One limitation of the described analysis is that it was based on non-exhaustive nutrient compositions, which means the procedure can be improved by increasing the number of dietary constituents. Given a suitable sample size, the more complete the nutrient compositions, the more accurate the calculation of the food scores, and the more finely adjusted the balance-related associations.

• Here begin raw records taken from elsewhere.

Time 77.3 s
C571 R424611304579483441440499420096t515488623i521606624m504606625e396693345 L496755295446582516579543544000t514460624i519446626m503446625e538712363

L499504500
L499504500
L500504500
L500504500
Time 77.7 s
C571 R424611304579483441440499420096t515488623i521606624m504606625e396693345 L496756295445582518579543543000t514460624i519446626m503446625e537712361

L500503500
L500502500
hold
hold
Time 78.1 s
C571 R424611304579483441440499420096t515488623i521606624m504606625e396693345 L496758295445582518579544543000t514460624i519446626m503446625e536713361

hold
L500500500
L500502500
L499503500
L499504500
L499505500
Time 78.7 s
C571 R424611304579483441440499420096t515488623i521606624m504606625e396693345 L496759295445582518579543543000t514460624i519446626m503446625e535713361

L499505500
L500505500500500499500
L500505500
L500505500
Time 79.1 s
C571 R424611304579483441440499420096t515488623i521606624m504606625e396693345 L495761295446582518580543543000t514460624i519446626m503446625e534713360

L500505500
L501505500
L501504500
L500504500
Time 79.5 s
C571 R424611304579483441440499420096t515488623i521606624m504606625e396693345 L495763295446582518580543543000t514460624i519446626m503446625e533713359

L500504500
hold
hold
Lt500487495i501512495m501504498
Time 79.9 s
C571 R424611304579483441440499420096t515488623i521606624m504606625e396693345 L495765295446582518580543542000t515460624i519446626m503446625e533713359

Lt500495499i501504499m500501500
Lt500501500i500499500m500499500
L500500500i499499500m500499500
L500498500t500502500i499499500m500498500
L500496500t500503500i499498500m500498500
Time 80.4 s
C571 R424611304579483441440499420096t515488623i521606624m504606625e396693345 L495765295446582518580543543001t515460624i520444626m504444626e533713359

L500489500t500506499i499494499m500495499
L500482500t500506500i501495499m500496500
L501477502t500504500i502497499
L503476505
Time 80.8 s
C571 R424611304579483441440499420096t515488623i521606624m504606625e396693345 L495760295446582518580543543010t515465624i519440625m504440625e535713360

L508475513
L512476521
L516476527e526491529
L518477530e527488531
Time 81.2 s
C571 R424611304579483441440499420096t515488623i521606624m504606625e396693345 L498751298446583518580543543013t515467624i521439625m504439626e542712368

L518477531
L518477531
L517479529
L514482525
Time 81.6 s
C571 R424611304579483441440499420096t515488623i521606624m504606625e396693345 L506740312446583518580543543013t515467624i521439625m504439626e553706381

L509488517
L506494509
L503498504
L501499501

In summary, this note describes an integrated approach to investigating the effects of diet on health that has the advantage of being based on the compositional nature of dietary data. Isocaloric association estimates concerning nutrient balances can be extensively and finely adjusted by means of models that include terms for log-ratios expressing the proportional relationships among all of the components of a diet. Furthermore, the procedure allows the definition of food scores that are unrelated to a subject’s dietary habits and based on the intrisic proprieties of the food themselves and, as the scores indicate the potential influence of foods on health outcomes, they may have important implications for professionals making public health recommendations and giving dietary advice.
Data Availability
All data produced in the present study are available upon reasonable request to the authors
Funding
None.
Conflict of interest
None.
Figure legend
Weighted averages of the regression coefficients representing estimates of the association between dietary nutrient balances and serum uric acid levels. The weights are given by the nutrient balances within each food, and are inversely related to the variance of the regression coefficient estimates.